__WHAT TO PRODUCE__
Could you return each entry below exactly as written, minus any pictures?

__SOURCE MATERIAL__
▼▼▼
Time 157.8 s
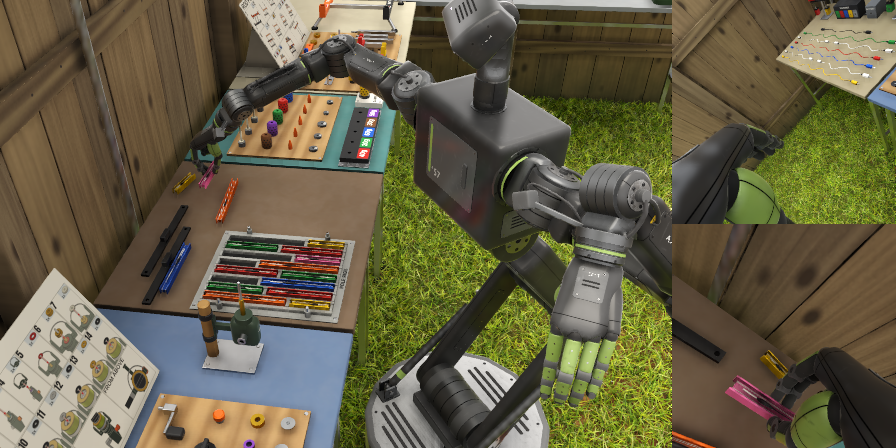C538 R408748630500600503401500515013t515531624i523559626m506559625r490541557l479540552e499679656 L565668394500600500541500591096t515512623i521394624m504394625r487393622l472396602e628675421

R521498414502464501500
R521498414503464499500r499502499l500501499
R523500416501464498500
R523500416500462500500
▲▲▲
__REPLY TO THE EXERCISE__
Time 157.8 s
C538 R408748630500600503401500515013t515531624i523559626m506559625r490541557l479540552e499679656 L565668394500600500541500591096t515512623i521394624m504394625r487393622l472396602e628675421

R521498414502464501500
R521498414503464499500r499502499l500501499
R523500416501464498500
R523500416500462500500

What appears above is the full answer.